Le président russe Vladimir Poutine, qui a décidé de lancer ces raids aériens mercredi, sera reçu vendredi à Paris par son homologue français François Hollande pour parler du conflit et de l'entrée en scène militaire de Moscou.
La polémique continue d'enfler sur les cibles de l'aviation russe en Syrie, Moscou affirmant viser le groupe djihadiste Etat islamique (EI), Washington et ses alliés soupçonnant la Russie de voler au secours de son allié Assad sous couvert de combattre le "terrorisme".
Déclenché en mars 2011, le conflit syrien, déjà très complexe, a pris un tournant avec l'implication des Russes contre l'EI, un très puissant groupe ultra radical armé sunnite qui contrôle la moitié de la Syrie.
Une coalition d'une cinquantaine de pays pilotée par les Etats-Unis et à laquelle la Russie ne participe pas, a effectué depuis un an des milliers de frappes contre l'EI en Syrie et en Irak. Mais sans en venir à bout.
De ce fait, le ciel syrien est encombré par les missions de la coalition, les raids de l'aviation syrienne et désormais les Russes qui ont déployé plus de 50 avions et hélicoptères.
Afin justement de se coordonner et d'éviter des incidents entre leurs aviations, Washington et Moscou ont eu jeudi, par vidéo-conférence, une première réunion entre militaires, a indiqué le Pentagone. Rien n'en a filtré jeudi soir et "aucun nouveau rendez-vous" n'a été fixé, selon le ministère américain de la Défense.
- Polémique sur les cibles -
Occidentaux et Russes ont continué jeudi de s'affronter sur les cibles choisies par Moscou.
D'après la Défense russe, l'EI a été visé par trois séries de frappes dans la zone d'Idleb (nord-ouest) à Hama et Homs (centre). Les objectifs: des dépôts d'armes, un camp d'entraînement et des postes de commandement.

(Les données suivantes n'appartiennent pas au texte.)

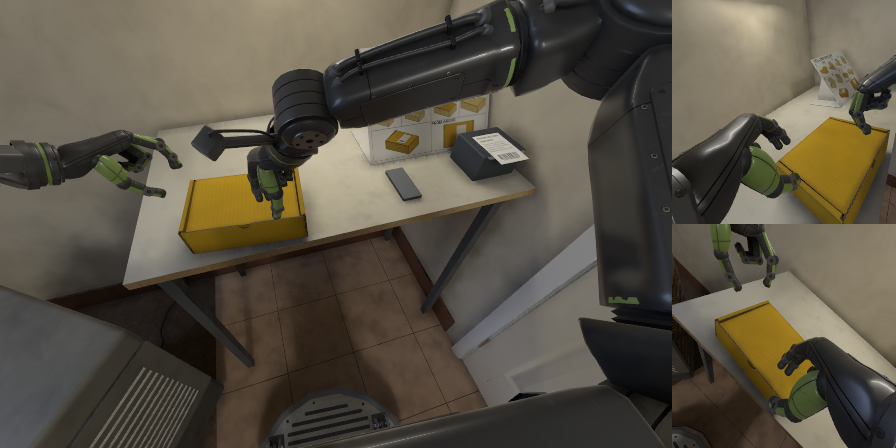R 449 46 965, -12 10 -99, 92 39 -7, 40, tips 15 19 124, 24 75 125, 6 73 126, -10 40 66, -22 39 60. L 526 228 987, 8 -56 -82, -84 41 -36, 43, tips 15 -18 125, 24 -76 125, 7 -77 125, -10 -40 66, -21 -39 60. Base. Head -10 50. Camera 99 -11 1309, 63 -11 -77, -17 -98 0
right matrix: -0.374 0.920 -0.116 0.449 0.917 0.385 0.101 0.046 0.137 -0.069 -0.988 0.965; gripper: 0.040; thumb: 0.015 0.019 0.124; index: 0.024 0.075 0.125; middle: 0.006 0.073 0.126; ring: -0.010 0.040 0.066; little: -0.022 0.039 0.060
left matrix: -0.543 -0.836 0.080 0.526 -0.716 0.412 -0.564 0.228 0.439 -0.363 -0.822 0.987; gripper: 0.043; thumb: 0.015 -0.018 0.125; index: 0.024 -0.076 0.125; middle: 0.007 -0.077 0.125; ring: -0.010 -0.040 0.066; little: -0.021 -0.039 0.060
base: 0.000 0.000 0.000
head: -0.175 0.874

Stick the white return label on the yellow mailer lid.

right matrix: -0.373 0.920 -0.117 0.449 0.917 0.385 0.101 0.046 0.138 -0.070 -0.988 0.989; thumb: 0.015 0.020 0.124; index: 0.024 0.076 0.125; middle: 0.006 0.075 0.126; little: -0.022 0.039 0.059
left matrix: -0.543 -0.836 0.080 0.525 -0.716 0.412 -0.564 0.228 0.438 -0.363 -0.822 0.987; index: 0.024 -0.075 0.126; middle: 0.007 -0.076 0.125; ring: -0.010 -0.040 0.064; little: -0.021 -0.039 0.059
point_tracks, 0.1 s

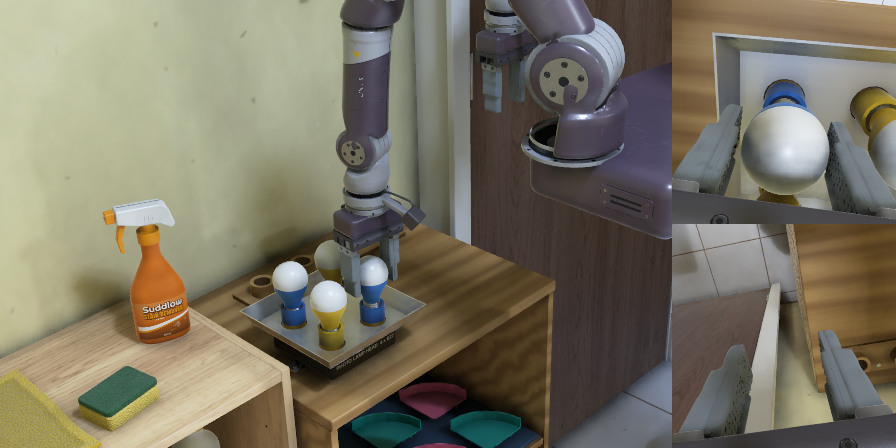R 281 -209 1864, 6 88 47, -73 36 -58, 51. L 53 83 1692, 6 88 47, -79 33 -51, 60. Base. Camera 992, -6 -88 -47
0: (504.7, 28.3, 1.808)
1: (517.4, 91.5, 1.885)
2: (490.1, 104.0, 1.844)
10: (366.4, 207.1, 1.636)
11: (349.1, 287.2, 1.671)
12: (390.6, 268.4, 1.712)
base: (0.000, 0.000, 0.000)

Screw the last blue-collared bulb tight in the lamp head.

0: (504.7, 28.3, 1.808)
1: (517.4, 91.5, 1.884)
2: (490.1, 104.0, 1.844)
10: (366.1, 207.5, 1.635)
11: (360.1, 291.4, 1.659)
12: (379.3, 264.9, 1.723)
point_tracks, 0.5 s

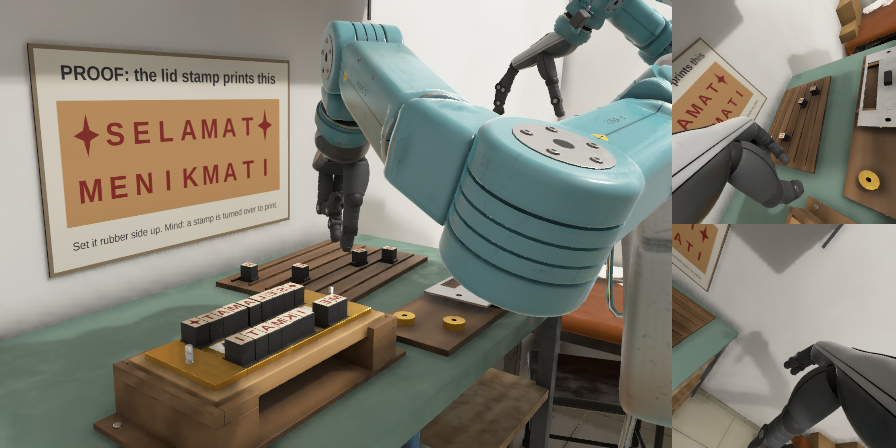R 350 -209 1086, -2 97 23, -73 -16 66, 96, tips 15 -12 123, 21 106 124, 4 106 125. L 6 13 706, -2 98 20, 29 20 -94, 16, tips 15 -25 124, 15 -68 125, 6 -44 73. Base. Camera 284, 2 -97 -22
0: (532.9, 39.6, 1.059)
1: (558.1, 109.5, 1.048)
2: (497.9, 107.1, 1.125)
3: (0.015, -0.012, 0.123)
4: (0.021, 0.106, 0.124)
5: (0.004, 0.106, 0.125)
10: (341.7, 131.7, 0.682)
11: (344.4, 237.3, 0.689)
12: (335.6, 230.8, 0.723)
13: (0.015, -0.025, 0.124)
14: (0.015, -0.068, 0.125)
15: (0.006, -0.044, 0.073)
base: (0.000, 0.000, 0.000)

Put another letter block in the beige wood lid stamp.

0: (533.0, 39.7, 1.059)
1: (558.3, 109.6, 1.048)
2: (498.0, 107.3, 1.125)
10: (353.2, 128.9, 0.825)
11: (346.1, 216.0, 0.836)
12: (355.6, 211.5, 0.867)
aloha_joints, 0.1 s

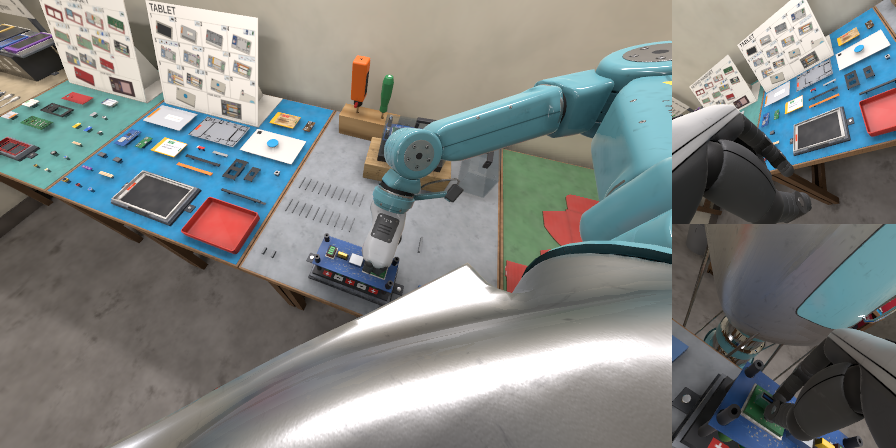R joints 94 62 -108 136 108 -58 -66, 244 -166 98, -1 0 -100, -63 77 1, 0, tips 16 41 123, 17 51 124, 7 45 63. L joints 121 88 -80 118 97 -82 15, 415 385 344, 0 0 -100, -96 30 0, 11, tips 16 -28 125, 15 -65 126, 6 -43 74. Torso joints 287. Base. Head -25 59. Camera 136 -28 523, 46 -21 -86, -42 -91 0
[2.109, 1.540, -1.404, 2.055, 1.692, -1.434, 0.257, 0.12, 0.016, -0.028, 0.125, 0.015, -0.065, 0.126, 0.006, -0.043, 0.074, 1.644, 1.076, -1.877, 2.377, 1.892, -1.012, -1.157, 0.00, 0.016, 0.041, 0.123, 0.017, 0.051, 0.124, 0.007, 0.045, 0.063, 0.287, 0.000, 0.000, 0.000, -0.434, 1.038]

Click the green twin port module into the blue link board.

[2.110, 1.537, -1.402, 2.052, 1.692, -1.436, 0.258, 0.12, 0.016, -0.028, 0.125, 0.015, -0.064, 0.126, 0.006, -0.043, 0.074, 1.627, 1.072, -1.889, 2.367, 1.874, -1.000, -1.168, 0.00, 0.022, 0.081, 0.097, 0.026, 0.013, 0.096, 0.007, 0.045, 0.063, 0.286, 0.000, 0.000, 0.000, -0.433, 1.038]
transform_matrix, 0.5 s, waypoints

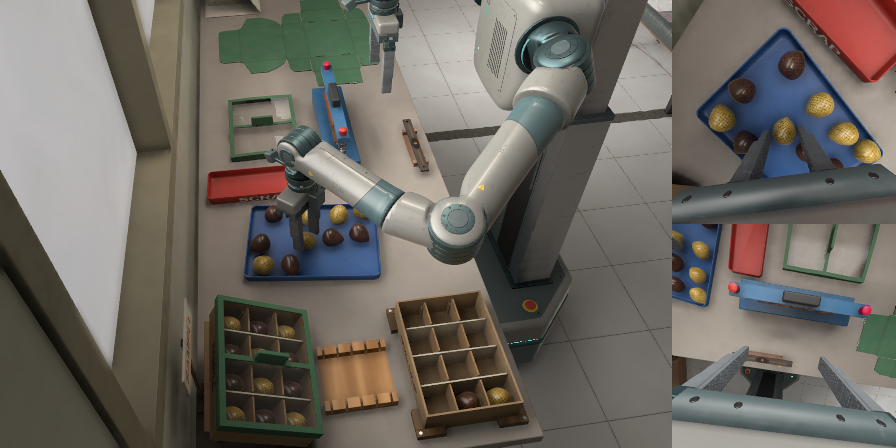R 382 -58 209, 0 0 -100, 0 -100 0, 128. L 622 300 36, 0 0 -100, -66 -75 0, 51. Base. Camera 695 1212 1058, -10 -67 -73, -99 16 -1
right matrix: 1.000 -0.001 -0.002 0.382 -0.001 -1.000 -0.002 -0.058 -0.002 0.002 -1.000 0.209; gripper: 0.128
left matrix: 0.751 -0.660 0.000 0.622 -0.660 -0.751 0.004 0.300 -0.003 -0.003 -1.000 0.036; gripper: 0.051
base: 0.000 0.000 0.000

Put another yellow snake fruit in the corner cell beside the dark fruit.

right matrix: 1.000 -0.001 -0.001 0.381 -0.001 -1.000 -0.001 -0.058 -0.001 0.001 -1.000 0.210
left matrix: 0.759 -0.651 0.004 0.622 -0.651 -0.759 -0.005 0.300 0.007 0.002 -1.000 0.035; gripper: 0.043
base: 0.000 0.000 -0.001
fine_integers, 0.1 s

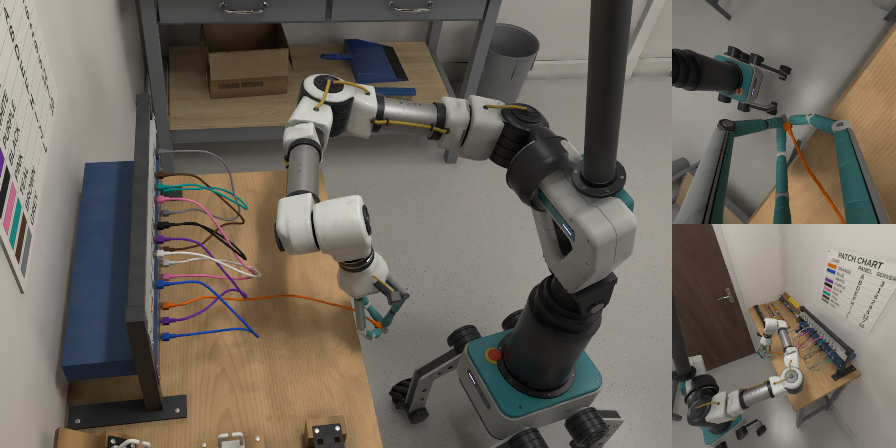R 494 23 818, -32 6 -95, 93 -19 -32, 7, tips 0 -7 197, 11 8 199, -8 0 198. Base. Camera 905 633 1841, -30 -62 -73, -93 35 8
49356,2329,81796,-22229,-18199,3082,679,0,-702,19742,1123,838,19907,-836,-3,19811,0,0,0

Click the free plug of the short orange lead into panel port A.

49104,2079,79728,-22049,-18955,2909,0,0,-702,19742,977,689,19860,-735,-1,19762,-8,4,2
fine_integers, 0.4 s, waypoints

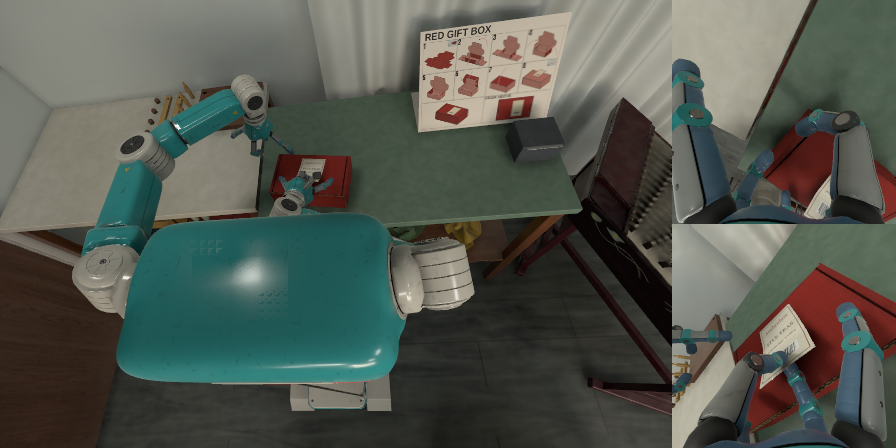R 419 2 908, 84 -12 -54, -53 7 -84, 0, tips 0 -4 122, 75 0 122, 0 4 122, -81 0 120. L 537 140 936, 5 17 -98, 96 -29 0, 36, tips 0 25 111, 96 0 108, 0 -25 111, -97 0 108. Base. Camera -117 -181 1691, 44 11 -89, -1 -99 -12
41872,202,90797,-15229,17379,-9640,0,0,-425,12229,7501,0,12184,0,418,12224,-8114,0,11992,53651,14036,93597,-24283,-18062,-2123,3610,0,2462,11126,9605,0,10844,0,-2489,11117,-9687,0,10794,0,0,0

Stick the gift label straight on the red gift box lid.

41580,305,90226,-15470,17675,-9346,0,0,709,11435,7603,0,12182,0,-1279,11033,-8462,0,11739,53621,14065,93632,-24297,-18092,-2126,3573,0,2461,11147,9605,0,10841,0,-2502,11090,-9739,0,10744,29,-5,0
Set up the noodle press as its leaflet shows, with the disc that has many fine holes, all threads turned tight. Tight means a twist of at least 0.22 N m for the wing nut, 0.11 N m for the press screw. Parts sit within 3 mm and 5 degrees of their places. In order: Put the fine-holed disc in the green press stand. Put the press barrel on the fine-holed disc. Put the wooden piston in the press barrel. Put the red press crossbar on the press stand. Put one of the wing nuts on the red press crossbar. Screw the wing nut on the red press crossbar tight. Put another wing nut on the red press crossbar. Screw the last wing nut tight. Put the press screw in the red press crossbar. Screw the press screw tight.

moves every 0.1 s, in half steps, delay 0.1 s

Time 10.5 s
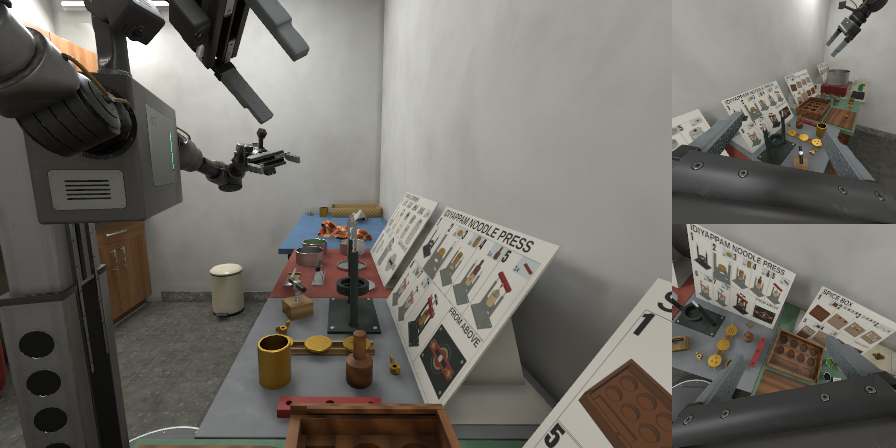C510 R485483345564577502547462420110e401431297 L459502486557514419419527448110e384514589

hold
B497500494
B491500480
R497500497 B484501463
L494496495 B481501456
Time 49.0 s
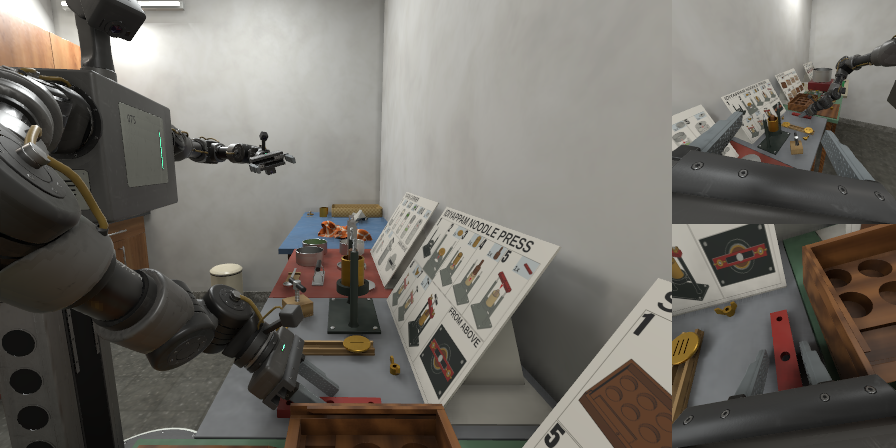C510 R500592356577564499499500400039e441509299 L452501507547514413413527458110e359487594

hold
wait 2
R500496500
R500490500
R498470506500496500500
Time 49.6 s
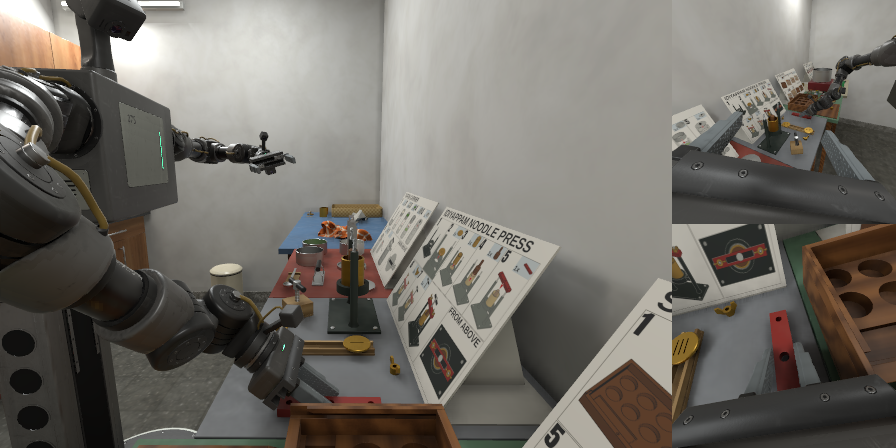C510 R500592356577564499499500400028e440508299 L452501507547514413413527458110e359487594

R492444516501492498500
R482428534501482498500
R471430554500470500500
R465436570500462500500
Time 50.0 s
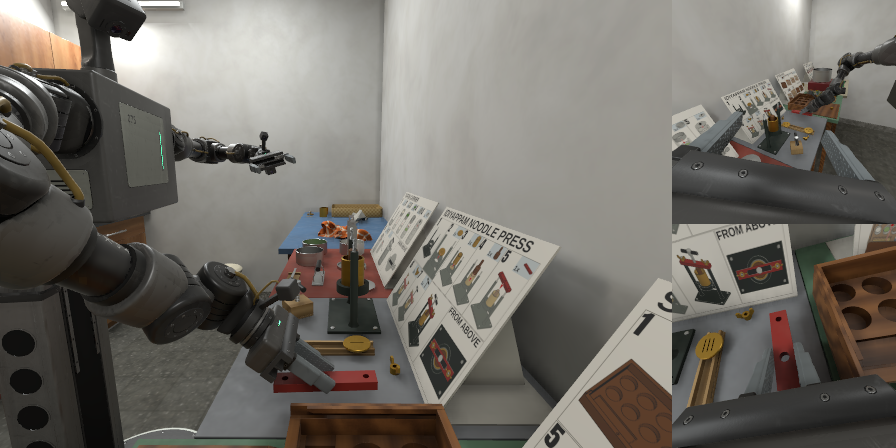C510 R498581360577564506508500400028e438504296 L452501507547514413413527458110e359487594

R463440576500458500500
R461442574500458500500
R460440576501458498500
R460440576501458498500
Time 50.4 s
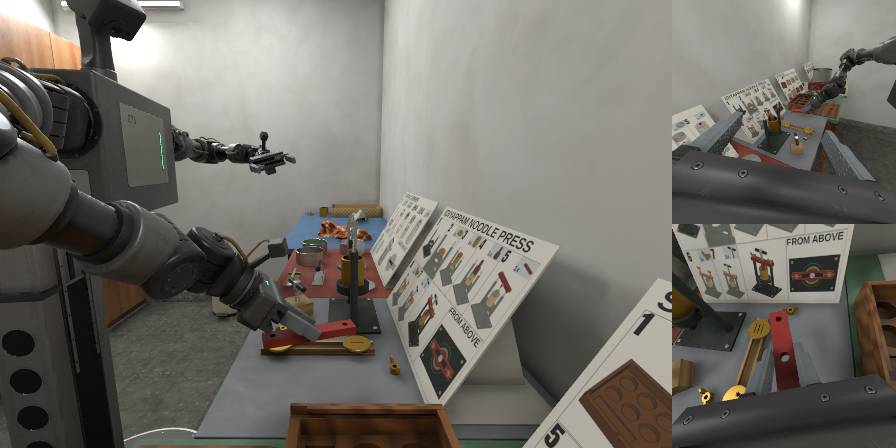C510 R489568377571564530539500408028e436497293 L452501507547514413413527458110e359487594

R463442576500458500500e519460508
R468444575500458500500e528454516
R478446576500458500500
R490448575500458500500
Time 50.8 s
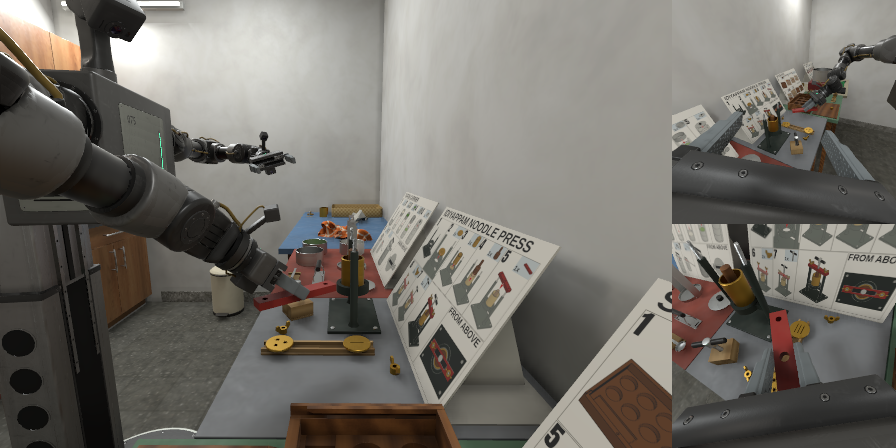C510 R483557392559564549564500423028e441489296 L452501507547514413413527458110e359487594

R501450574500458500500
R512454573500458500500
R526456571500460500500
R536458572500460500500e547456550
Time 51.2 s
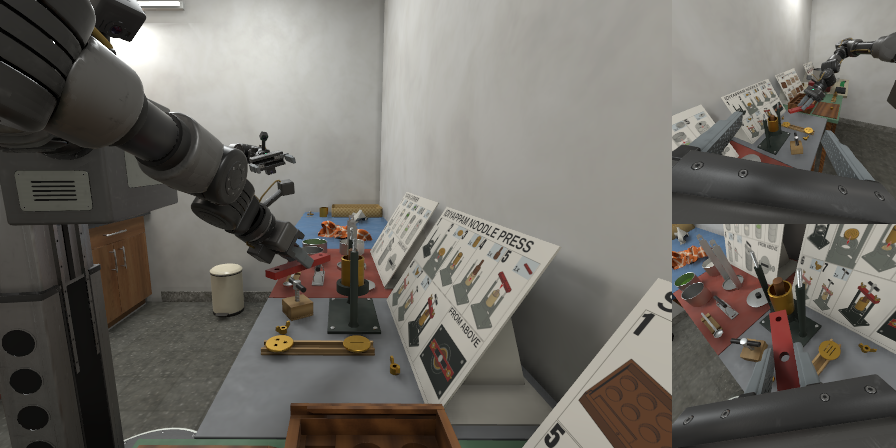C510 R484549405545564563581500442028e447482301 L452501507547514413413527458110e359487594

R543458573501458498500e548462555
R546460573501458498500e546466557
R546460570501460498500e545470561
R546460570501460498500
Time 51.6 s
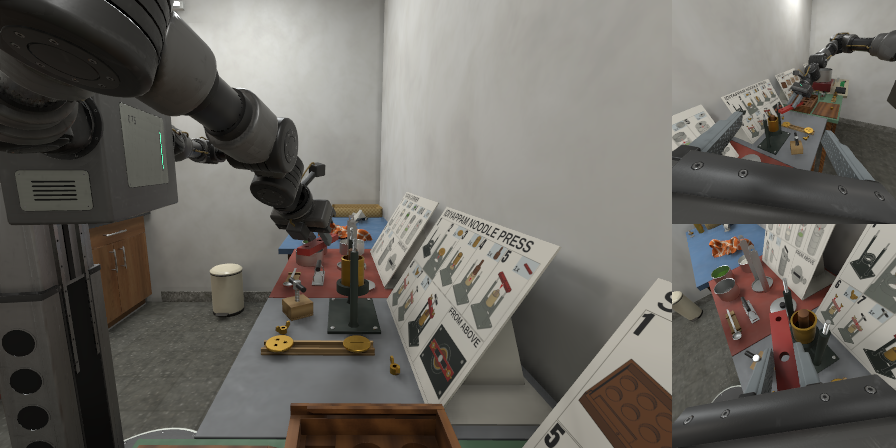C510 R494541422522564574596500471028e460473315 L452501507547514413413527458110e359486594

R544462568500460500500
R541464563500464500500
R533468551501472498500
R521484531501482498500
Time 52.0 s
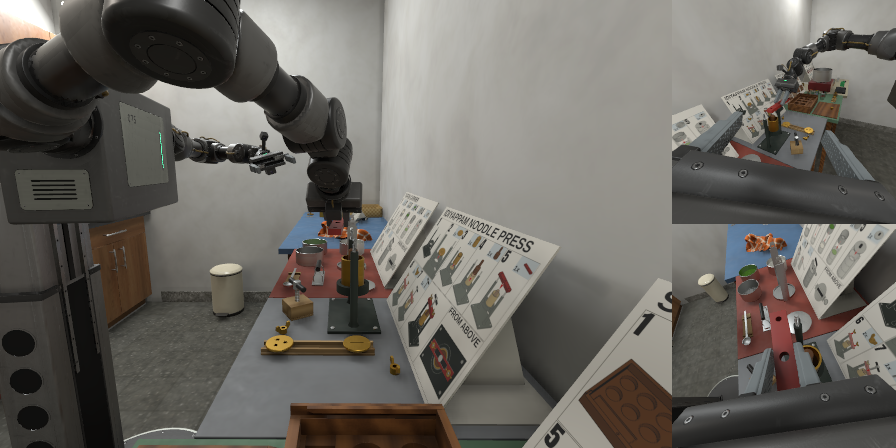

Mais selon les Américains, les Européens et des rebelles syriens, l'action russe se concentre sur des groupes d'opposants armés qui menacent le régime de Damas, et pas exclusivement sur l'EI.
"C'est Daech qu'il faut viser et pas d'autres", a ainsi réclamé le président Hollande, à la veille de recevoir M. Poutine à Paris.
Balayant les critiques, le chef de la diplomatie russe Sergueï Lavrov a réaffirmé à l'ONU que les frappes visaient "l'EI, Al-Nosra et d'autres groupes terroristes", comme, selon lui, les frappes de la coalition internationale.
Interrogé pour savoir si Américains et Russes avaient bien les mêmes cibles, le secrétaire d'Etat John Kerry, également à New York, a répondu: "dans le concept, mais nous n'en sommes pas encore là". Il a annoncé d'autres discussions militaires russo-américaines "dans les prochains jours".
Prise de court par l'action russe et sans message cohérent, l'administration américaine démocrate s'attire les foudres des républicains. Le sénateur John McCain a même accusé les Russes d'avoir bombardé des rebelles syriens formés par la CIA.
De fait, un groupe soutenu par Washington, Souqour al-Jabal, a affirmé avoir été visé par des missiles russes.
D'après une source de sécurité syrienne, les avions de Moscou ont ciblé à Idleb et Hama "l'Armée de la conquête", une coalition regroupant le Front Al-Nosra (branche syrienne d'Al-Qaïda) et des groupes islamistes et qui combat à la fois Damas et l'EI.
L'EI est absent à Idleb, sa présence est marginale à Hama et à Homs il ne se trouve que dans la région désertique et à Palmyre.
Selon des analystes, Moscou tente de réduire la pression rebelle sur les territoires tenus par le régime syrien dans l'ouest et le centre du pays, alors qu'il a perdu le contrôle des deux tiers de son territoire.
- 'Incroyablement compliqué' -
Parallèlement à son action militaire, la Russie a distribué au Conseil de sécurité de l'ONU un projet de résolution antiterroriste qui associerait Damas à une coalition internationale élargie contre les djihadistes.
Les Etats-Unis, la France et le Royaume-Uni excluent de coopérer avec Assad, qualifié de "tyran" par le président Barack Obama qui s'était entretenu lundi à l'ONU avec M. Poutine.
Mais Washington est en peine de stratégie pour régler un conflit qui a fait plus de 240.000 morts, détruit la Syrie et provoqué une crise migratoire sans précédent depuis plus d'un demi-siècle.
Pour des experts, l'intervention militaire russe repousse encore l'espoir d'une sortie de crise en Syrie, qui sert de champ de bataille à de multiples belligérants.
"Nous avons vu des conflits incroyablement compliqués dans le passé", note Shashank Joshi, chercheur au Royal United Services Institute. "Mais les pays impliqués cette fois sont bien plus puissants et les enjeux bien plus importants".